LA PATRIA ACÚSTICA
Por Manuel Pereira
Mapa de países en los que se habla español. |
La patria (al menos para los escritores) es mucho más que un trozo de tierra, es también la lengua, sobre todo, el lenguaje. Eso lo descubrí en 1978, tras un viaje a la Unión Soviética. Al cabo de un par de semanas chapurreando y desempolvando los dos años de ruso que estudié de niño, volé de regreso a Cuba con una escala en Madrid. Llevaba tantos días sin oír mi propio idioma que al escuchar a todos hablando español en Barajas experimenté una especie de iluminación auditiva. Pasar de la lengua de Pushkin a la de Cervantes en cinco horas de vuelo fue una epifanía en la Trompa de Eustaquio. Acababa de aterrizar en la Patria Acústica.
Cuando oí a los camareros en la cafetería del aeropuerto, o a los guardias civiles con sus tricornios negros, sentí una alegría tan indecible que estuve a punto de abrazarlos. Recuperar la lengua materna, sumergirme de nuevo en el castellano, fue una experiencia casi metafísica, como si el avión que despegó de Moscú, en vez de transportarme por los cielos babélicos de las Europas, me hubiera catapultado hacia la reminiscencia en una inefable transmigración de las palabras.

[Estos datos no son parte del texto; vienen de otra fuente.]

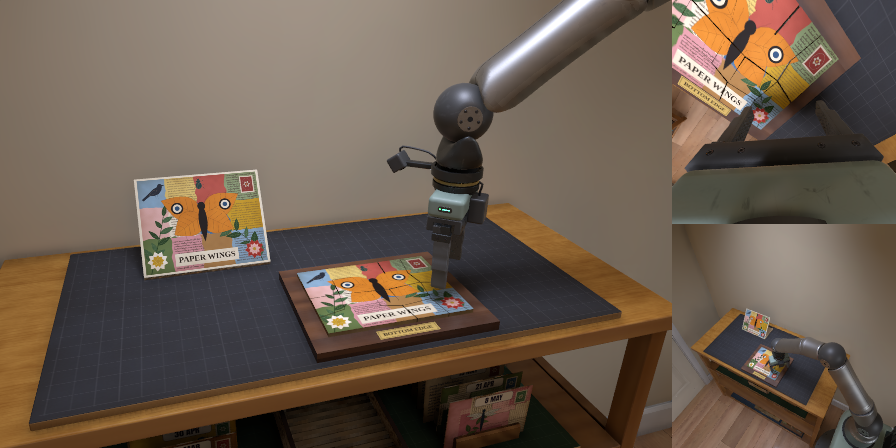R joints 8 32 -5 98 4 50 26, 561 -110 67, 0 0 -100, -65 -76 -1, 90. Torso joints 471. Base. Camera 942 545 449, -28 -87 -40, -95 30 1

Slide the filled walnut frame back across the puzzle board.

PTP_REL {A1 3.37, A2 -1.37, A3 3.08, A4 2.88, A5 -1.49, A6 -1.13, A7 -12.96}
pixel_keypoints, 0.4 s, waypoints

Pasaron los años y vino el destierro: me fui a vivir a España. Y entonces empecé a descubrir las diferencias entre el español insular y el peninsular. Por mi trabajo de traductor, tuve que adaptarme al castellano castizo y renunciar, en parte, a mi léxico saturado de cubanismos. Fue una conmoción semántica. Por ejemplo, en vez de “jugo” tuve que acostumbrarme a decir “zumo”, o de lo contrario me miraban como si yo fuera un extraterrestre y no aceptaban mis traducciones en las editoriales. Si decía o escribía “máquina” o “carro”, también me miraban perplejos; había que decir “coche” (aunque me sonara a carruaje tirado por caballos). No podía decir “botar”, sino “tirar” o “arrojar”. Prohibido decir “¿ustedes quieren café?”, pues se imponía “vosotros queréis café?”... y así sucesivamente con un sinfín de giros, frases, modismos, palabras, que fueron invadiendo mi vocabulario (no la dicción ni el dejo habanero) a lo largo de trece años de exilio en España.
Pero todo eso cambió cuando a finales de 2004 llegué a México, donde empecé a rescatar del olvido ciertas palabras. Por ejemplo aquí dicen “plomero” -igual que en Cuba- y no “fontanero”, como en Madrid, ni mucho menos “lampista”, como en Barcelona.
Obviamente, al acercarme geográficamente a mi tierra natal, me aproximaba también a mi primera patria acústica. Aquí por fin podía volver a decir “jugo” recobrando un fragmento fonético de infancia. Por eso, cada vez que pronuncio esa palabra, la saboreo con más fruición que el jugo en sí. Comemos y bebemos recuerdos de la niñez en una restitución culinaria. De hecho, aquí consumo más jugos de naranja de los que se me antojan, acaso porque soy incapaz de diferenciar el apetito físico del espiritual, tal vez para desquitarme de todos los años que estuve obligado a decir y escribir “zumo”. Aquí, por fin, regresé al “ustedes” y me liberé del arcaico “vosotros” que me hacía pensar que estaba castigado en secundaria recitando a Zorrilla o protagonizando una obra de Lope de Vega.
En México felizmente puedo decir “botar” en vez de tirar. Aquí exhumé vocablos y giros entrañables, medio olvidados, recolectándolos como perlas extraviadas en el fondo del mar. Así, cambié el exótico “chaval” por el más consabido y jovial “chamaco”. Prescindí de la secuencia preposicional “a por” que tan anómala me parecía y me sigue pareciendo. En vez de “voy a por pan” ahora podía decir “voy por pan” o “a comprar pan”. Aquí puedo decir “carro” sin ningún problema. Sobre todo me encanta haber reconquistado el delicioso verbo “jalar”, que me recibe rotulado en muchas puertas, lo mismo en los supermercados que en los bancos. Jalar: verbo náutico, al igual que “botar”, porque las Antillas fueron colonizadas por navegantes, piratas, bucaneros, filibusteros, negreros, contrabandistas y otras gentes de mar, razón por la cual la jerga marinera impregna nuestras formas de expresión orales y escritas. No se trata solamente de variantes coloquiales, no es mera cuestión gramatical, porque la lengua, el lenguaje, es el alma. Por algo será que el Verbo es la segunda persona de la Santísima Trinidad, y no en vano dijo Juan: “En el principio era el Verbo”.